Los ingredientes principales de este pastel son opciones sumamente nutritivos y saludables. Por un lado, el calabacín ayuda a reducir el colesterol y la presión arterial. Adicionalmente, cuentan con propiedades antioxidantes que fortalecen el sistema inmune y ayuda a reducir la presión arterial, sin contar con que es un gran aliado para prevenir enfermedades graves. Por otro lado, los espárragos trigueros tienen propiedades antioxidantes y depurativas que ayudan a combatir el envejecimiento prematuro.

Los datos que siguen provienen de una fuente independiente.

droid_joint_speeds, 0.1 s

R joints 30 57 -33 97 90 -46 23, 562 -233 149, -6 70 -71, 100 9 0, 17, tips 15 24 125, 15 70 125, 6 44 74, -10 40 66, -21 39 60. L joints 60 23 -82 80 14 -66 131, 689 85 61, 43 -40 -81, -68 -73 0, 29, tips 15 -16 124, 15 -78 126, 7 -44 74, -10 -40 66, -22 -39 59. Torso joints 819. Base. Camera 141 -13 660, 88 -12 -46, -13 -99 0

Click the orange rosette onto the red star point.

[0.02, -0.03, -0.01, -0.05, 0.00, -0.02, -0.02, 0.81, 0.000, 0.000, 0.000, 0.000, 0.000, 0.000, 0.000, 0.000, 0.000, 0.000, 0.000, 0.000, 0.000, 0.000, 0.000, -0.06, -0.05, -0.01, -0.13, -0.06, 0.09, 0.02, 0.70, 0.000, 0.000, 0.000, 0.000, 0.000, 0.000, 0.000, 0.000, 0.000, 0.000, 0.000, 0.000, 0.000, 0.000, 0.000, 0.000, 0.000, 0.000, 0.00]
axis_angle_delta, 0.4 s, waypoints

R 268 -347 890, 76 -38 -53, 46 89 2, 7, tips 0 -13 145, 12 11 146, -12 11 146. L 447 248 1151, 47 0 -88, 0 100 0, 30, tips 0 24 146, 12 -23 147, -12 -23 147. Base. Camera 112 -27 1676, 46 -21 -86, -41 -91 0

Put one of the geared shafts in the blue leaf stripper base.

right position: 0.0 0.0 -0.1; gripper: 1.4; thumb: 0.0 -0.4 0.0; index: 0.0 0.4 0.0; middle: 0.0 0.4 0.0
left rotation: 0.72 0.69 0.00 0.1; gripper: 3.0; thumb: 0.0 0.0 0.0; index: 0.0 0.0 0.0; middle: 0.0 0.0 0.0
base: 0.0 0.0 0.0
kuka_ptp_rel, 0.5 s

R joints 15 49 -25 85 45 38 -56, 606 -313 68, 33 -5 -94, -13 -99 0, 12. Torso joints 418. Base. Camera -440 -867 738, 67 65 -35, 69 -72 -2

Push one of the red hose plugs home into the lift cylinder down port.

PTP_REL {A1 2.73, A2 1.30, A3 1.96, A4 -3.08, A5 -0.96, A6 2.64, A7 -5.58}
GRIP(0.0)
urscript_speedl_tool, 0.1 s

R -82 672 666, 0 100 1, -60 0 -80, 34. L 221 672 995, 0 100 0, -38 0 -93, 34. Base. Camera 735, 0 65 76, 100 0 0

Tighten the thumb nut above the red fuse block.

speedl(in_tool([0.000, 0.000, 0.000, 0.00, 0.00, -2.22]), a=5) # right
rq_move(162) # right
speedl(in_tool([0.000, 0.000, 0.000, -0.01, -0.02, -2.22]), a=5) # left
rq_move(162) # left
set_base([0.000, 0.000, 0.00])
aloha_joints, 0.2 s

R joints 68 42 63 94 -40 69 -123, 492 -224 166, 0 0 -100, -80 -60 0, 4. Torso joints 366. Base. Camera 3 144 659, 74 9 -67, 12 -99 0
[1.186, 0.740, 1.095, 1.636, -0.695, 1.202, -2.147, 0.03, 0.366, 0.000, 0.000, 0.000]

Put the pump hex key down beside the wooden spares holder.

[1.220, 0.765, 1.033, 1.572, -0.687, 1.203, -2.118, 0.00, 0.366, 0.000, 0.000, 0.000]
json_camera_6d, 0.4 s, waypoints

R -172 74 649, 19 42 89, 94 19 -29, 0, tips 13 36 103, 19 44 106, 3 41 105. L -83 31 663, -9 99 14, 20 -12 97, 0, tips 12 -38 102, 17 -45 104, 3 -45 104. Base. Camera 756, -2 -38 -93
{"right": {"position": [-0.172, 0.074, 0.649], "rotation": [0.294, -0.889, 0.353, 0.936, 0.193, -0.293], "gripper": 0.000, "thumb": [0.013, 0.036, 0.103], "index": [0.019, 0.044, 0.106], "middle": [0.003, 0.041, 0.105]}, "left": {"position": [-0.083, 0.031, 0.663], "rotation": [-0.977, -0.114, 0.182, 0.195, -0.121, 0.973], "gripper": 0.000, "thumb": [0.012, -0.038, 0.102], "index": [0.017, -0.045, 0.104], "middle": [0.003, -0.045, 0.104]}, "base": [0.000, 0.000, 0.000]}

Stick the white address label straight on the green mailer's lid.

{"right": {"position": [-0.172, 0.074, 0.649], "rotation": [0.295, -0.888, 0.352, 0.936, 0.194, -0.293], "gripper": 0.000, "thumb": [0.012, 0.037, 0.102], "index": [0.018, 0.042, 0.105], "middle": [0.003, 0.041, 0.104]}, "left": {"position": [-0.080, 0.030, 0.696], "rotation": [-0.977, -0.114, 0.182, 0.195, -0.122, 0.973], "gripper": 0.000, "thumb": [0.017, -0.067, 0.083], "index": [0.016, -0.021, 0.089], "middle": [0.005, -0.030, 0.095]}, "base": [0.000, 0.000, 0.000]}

También son magníficos aliados para perder peso.
Ingredientes:
- 1 manojo de espárragos trigueros
- 1 calabacín grande
- 2 zanahorias
- 150 gr de queso mozzarella
- 4 huevos
- Albaca
- Sal
- Pimienta negra
- Aceite de oliva virgen extra
Cómo preparar el pastel casero de calabacín, espárragos trigueros y albahaca:
- Lavar, pelar y picar finamente todos los ingredientes, es decir, los espárragos, el calabacín y las zanahorias.
- Añadir sal, pimienta negra recién molida y albahaca al gusto. También agregar un chorrito de aceite de oliva virgen extra y mezclar muy bien todo.
- Colocar esta mezcla, debidamente esparcida en una bandeja apta para el horno, sobre papel vegetal.
- Llevar al horno previamente precalentado con calor arriba y abajo a 180 grados durante 30 minutos.
- Mientras pasa el tiempo, en un cuenco, batir los cuatro huevos con una pizca de sal y el queso rallado. Mezclar todo muy bien.
- Pasados los 30 minutos, agregar los huevos batidos con el queso por encima y volver a llevar al horno para que se termine de cocinar y gratinar. En este caso, el tiempo de cocción adicional será de 25 minutos a la misma temperatura anterior.
- Transcurrido el tiempo total, sacar del horno y servir caliente.
Esta receta, como puedes observar, es muy fácil de hacer. Solo debes tener un poco de paciencia con el tiempo de horneado. El resultado, en cuanto a sabor se refiere es espectacular y lo mejor es que se trata de una opción muy ligera a nivel de calorías y sumamente nutritiva, indispensable para fortalecer nuestro sistema inmune y tener energía para afrontar el día a día. Sin lugar a dudas, es una opción perfecta para compartir en cualquier ocasión y con las personas que más queremos. ¿Te animas a prepararla?